Ces protéines PAR résident dans le cortex cellulaire, une couche dynamique de filaments de protéines qui se trouve juste à l'intérieur de la membrane cellulaire. Avant la polarisation, les protéines PAR sont distribuées dans tout le cortex, où ils se déplacent librement. Pendant la polarisation, le cortex se contracte, et cela provoque la séparation et l'accumulation de différentes protéines PAR à l'avant ou à l'arrière de la cellule, brisant ainsi leur organisation auparavant symétrique et établissant une polarité le long de l'axe avant/arrière. Cependant, le mécanisme par lequel l'activité contractile transporte et sépare les protéines PAR reste incertain.
Flux de tension
L'équipe de chercheurs dirigée par le professeur assistant Fumio Motegi, Chercheur principal au MBI et au Laboratoire des sciences de la vie de Temasek, ont cherché à répondre à cette question en observant le mouvement des complexes protéiques PAR marqués par fluorescence au microscope dans des embryons vivants de C. elegans pendant qu'ils subissaient la polarisation. En utilisant des techniques avancées de microscopie, ils ont découvert que certaines protéines PAR s'assemblaient en amas au début de la polarisation, et ces amas ont augmenté en taille au fur et à mesure que la polarisation progressait. Une fois la contraction corticale arrêtée, les grappes démontées, les protéines s'étalant en gradient le long de l'axe avant/arrière.

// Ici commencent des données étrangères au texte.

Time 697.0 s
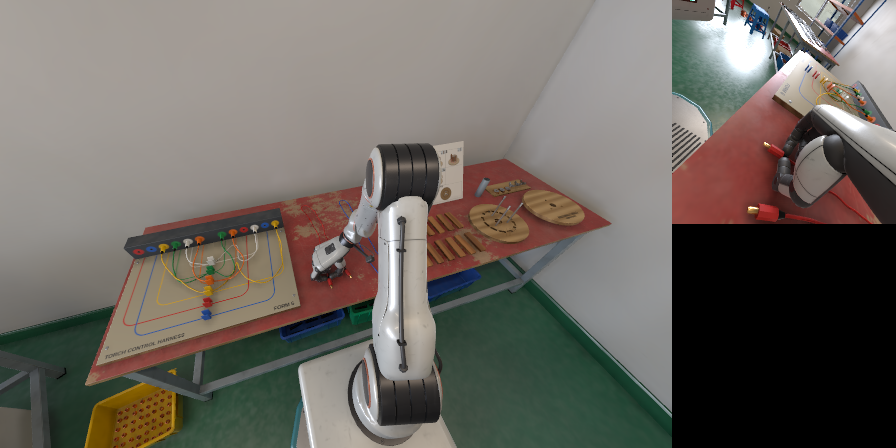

Malgré ces constatations, les chercheurs n'ont pas observé de lien direct entre les fibres contractiles et les protéines PAR, et cela les a amenés à émettre l'hypothèse qu'un effet indirect de contraction était responsable du clustering. En perturbant ou en renforçant le cortex d'actomoysine et en observant l'effet sur la formation d'amas, ils ont découvert que la force clé à l'origine du clustering PAR était la tension corticale, qui se développe au fur et à mesure que le cortex se contracte.

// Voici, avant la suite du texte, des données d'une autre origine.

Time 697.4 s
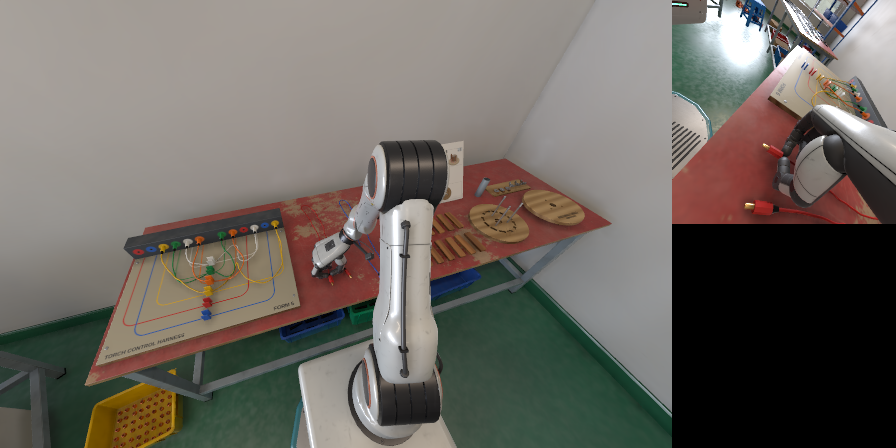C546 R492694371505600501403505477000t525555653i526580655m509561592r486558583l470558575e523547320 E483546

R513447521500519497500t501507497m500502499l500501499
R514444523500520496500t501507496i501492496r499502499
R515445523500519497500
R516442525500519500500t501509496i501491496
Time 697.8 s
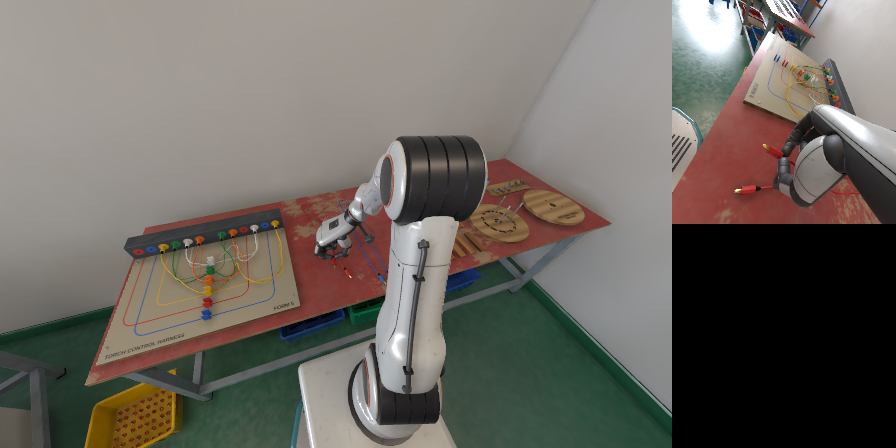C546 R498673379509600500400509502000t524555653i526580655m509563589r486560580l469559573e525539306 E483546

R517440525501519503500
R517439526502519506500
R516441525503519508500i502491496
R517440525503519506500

À partir de là, les chercheurs ont pu proposer un nouveau modèle expliquant la ségrégation des protéines PAR. Ici, la contraction du cortex d'actomyosine entraîne une augmentation de la tension corticale, provoquant l'assemblage des protéines PAR en grappes. Comme ces grands amas se déplacent lentement, ils sont pris dans le flux cortical global et se séparent à une extrémité de la cellule, établissant ainsi la polarité. Ces amas séparés de protéines PAR agissent alors comme un échafaudage qui médie une accumulation locale d'autres protéines nécessaires à l'établissement d'axes avant/arrière le long du corps.

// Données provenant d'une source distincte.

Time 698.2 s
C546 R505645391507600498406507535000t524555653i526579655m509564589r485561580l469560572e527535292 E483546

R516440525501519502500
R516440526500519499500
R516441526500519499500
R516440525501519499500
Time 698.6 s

Le mécanisme découvert dans cette étude est un exemple simple mais élégant de la façon dont les cellules utilisent les forces internes pour déplacer et organiser leurs composants protéiques de manière précise, manière bien ordonnée. Surtout, le mécanisme de force décrit permet à la cellule d'établir une polarité sans gaspiller d'énergie en transportant activement des protéines ou des composants cellulaires contre un gradient de concentration. On pense que des mécanismes similaires sont utilisés pour briser la symétrie dans d'autres organismes, y compris les humains, et on espère que ces nouvelles connaissances aideront les scientifiques à comprendre comment et pourquoi la polarité cellulaire ne parvient pas à être correctement établie dans des maladies telles que la mucoviscidose et le cancer.